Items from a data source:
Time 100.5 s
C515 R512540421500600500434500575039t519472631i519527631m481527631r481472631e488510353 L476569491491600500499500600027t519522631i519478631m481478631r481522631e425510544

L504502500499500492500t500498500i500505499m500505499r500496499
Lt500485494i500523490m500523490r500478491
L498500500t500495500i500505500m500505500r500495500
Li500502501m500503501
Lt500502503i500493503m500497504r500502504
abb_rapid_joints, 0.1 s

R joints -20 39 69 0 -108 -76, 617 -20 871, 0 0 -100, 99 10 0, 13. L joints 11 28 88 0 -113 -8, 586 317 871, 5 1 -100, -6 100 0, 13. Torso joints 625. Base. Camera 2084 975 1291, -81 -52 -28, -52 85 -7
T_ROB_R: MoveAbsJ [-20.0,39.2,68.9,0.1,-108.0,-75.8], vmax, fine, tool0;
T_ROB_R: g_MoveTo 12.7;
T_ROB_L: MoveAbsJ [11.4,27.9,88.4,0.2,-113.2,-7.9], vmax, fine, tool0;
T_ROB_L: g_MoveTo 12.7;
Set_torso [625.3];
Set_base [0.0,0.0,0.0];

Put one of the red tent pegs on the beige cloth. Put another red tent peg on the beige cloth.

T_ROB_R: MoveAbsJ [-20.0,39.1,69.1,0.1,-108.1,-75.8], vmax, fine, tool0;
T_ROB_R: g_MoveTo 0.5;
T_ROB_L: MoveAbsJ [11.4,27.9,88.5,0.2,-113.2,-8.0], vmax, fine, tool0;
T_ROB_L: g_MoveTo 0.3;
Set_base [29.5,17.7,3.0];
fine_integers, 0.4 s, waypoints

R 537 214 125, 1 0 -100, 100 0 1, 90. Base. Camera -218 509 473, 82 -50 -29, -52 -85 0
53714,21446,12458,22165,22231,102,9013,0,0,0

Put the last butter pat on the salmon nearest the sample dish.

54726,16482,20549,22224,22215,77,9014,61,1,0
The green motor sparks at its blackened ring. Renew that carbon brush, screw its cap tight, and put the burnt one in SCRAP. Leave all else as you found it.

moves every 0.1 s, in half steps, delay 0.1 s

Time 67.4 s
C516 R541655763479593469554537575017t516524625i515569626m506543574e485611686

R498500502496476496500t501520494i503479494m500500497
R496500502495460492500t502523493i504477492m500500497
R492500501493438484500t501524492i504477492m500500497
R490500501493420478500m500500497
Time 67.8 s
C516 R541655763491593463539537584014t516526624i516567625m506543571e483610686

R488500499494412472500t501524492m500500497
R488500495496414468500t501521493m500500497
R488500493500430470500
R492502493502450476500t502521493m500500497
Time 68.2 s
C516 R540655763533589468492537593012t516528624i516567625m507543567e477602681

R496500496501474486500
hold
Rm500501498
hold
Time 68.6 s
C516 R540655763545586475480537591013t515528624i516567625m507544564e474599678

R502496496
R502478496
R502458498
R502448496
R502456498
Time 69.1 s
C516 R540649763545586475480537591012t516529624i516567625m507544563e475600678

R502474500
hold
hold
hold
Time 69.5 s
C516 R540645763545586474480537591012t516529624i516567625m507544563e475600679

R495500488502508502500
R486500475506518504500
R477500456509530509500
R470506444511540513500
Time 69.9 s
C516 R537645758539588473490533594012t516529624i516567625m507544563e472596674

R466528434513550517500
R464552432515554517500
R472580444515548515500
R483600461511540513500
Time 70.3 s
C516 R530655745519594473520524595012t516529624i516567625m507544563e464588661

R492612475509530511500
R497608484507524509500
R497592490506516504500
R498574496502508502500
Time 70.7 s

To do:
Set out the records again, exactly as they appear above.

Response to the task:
Time 100.5 s
C515 R512540421500600500434500575039t519472631i519527631m481527631r481472631e488510353 L476569491491600500499500600027t519522631i519478631m481478631r481522631e425510544

L504502500499500492500t500498500i500505499m500505499r500496499
Lt500485494i500523490m500523490r500478491
L498500500t500495500i500505500m500505500r500495500
Li500502501m500503501
Lt500502503i500493503m500497504r500502504
abb_rapid_joints, 0.1 s

R joints -20 39 69 0 -108 -76, 617 -20 871, 0 0 -100, 99 10 0, 13. L joints 11 28 88 0 -113 -8, 586 317 871, 5 1 -100, -6 100 0, 13. Torso joints 625. Base. Camera 2084 975 1291, -81 -52 -28, -52 85 -7
T_ROB_R: MoveAbsJ [-20.0,39.2,68.9,0.1,-108.0,-75.8], vmax, fine, tool0;
T_ROB_R: g_MoveTo 12.7;
T_ROB_L: MoveAbsJ [11.4,27.9,88.4,0.2,-113.2,-7.9], vmax, fine, tool0;
T_ROB_L: g_MoveTo 12.7;
Set_torso [625.3];
Set_base [0.0,0.0,0.0];

Put one of the red tent pegs on the beige cloth. Put another red tent peg on the beige cloth.

T_ROB_R: MoveAbsJ [-20.0,39.1,69.1,0.1,-108.1,-75.8], vmax, fine, tool0;
T_ROB_R: g_MoveTo 0.5;
T_ROB_L: MoveAbsJ [11.4,27.9,88.5,0.2,-113.2,-8.0], vmax, fine, tool0;
T_ROB_L: g_MoveTo 0.3;
Set_base [29.5,17.7,3.0];
fine_integers, 0.4 s, waypoints

R 537 214 125, 1 0 -100, 100 0 1, 90. Base. Camera -218 509 473, 82 -50 -29, -52 -85 0
53714,21446,12458,22165,22231,102,9013,0,0,0

Put the last butter pat on the salmon nearest the sample dish.

54726,16482,20549,22224,22215,77,9014,61,1,0
The green motor sparks at its blackened ring. Renew that carbon brush, screw its cap tight, and put the burnt one in SCRAP. Leave all else as you found it.

moves every 0.1 s, in half steps, delay 0.1 s

Time 67.4 s
C516 R541655763479593469554537575017t516524625i515569626m506543574e485611686

R498500502496476496500t501520494i503479494m500500497
R496500502495460492500t502523493i504477492m500500497
R492500501493438484500t501524492i504477492m500500497
R490500501493420478500m500500497
Time 67.8 s
C516 R541655763491593463539537584014t516526624i516567625m506543571e483610686

R488500499494412472500t501524492m500500497
R488500495496414468500t501521493m500500497
R488500493500430470500
R492502493502450476500t502521493m500500497
Time 68.2 s
C516 R540655763533589468492537593012t516528624i516567625m507543567e477602681

R496500496501474486500
hold
Rm500501498
hold
Time 68.6 s
C516 R540655763545586475480537591013t515528624i516567625m507544564e474599678

R502496496
R502478496
R502458498
R502448496
R502456498
Time 69.1 s
C516 R540649763545586475480537591012t516529624i516567625m507544563e475600678

R502474500
hold
hold
hold
Time 69.5 s
C516 R540645763545586474480537591012t516529624i516567625m507544563e475600679

R495500488502508502500
R486500475506518504500
R477500456509530509500
R470506444511540513500
Time 69.9 s
C516 R537645758539588473490533594012t516529624i516567625m507544563e472596674

R466528434513550517500
R464552432515554517500
R472580444515548515500
R483600461511540513500
Time 70.3 s
C516 R530655745519594473520524595012t516529624i516567625m507544563e464588661

R492612475509530511500
R497608484507524509500
R497592490506516504500
R498574496502508502500
Time 70.7 s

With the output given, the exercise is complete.